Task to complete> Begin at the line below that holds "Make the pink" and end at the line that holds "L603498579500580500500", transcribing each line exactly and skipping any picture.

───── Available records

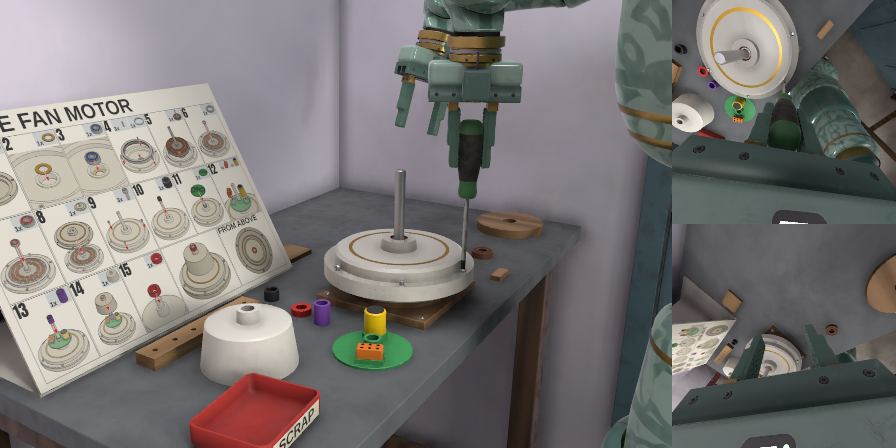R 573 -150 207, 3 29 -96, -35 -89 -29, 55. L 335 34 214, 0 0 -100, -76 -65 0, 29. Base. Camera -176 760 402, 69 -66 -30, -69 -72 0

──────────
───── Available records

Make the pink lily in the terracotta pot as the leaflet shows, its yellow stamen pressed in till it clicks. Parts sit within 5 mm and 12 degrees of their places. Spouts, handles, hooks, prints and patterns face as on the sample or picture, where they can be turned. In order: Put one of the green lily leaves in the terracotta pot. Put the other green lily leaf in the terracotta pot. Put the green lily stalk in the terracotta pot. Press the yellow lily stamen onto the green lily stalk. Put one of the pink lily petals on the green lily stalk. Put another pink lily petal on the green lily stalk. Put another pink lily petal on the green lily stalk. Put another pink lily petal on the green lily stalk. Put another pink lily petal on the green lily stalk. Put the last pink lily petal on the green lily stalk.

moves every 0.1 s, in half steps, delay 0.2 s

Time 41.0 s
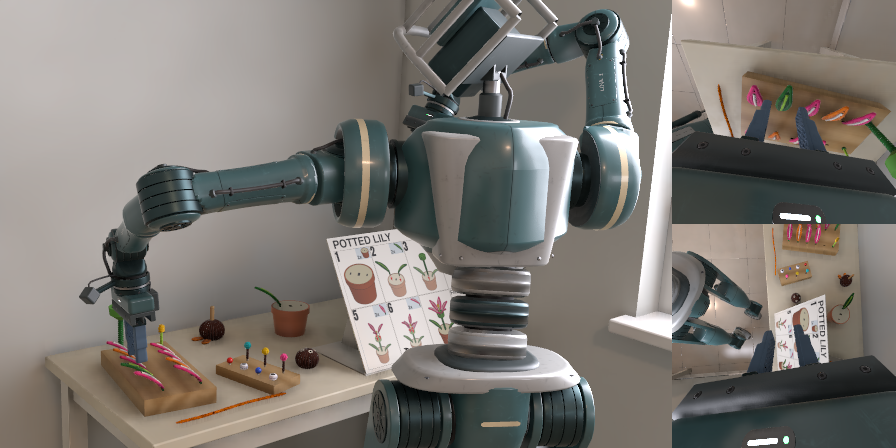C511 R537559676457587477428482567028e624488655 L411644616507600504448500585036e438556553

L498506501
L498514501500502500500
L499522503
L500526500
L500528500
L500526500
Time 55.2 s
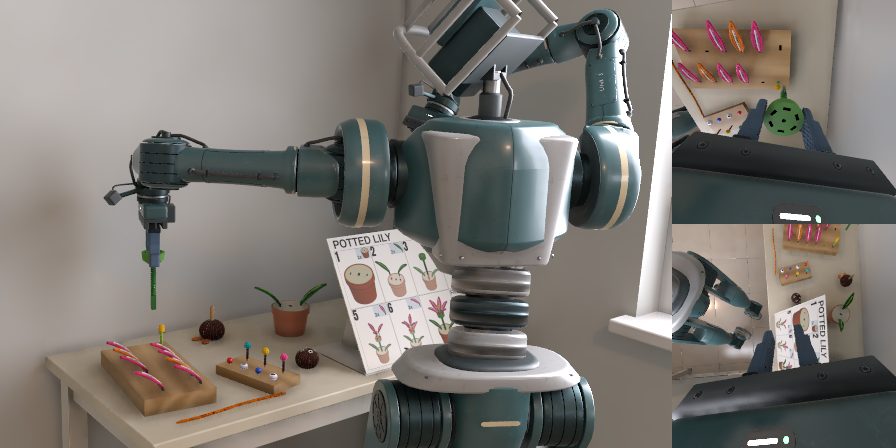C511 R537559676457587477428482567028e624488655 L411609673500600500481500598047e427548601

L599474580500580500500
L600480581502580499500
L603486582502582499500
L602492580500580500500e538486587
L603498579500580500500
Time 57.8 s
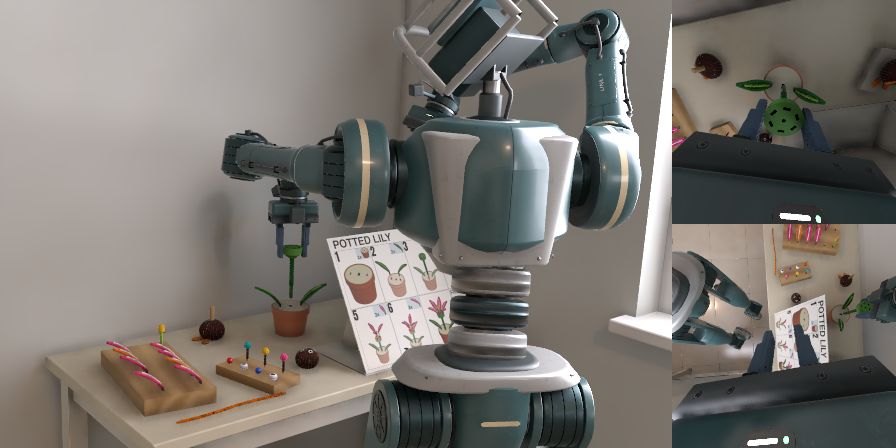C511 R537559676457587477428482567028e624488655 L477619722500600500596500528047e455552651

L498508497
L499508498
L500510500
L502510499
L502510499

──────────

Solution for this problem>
Make the pink lily in the terracotta pot as the leaflet shows, its yellow stamen pressed in till it clicks. Parts sit within 5 mm and 12 degrees of their places. Spouts, handles, hooks, prints and patterns face as on the sample or picture, where they can be turned. In order: Put one of the green lily leaves in the terracotta pot. Put the other green lily leaf in the terracotta pot. Put the green lily stalk in the terracotta pot. Press the yellow lily stamen onto the green lily stalk. Put one of the pink lily petals on the green lily stalk. Put another pink lily petal on the green lily stalk. Put another pink lily petal on the green lily stalk. Put another pink lily petal on the green lily stalk. Put another pink lily petal on the green lily stalk. Put the last pink lily petal on the green lily stalk.

moves every 0.1 s, in half steps, delay 0.2 s

Time 41.0 s
C511 R537559676457587477428482567028e624488655 L411644616507600504448500585036e438556553

L498506501
L498514501500502500500
L499522503
L500526500
L500528500
L500526500
Time 55.2 s
C511 R537559676457587477428482567028e624488655 L411609673500600500481500598047e427548601

L599474580500580500500
L600480581502580499500
L603486582502582499500
L602492580500580500500e538486587
L603498579500580500500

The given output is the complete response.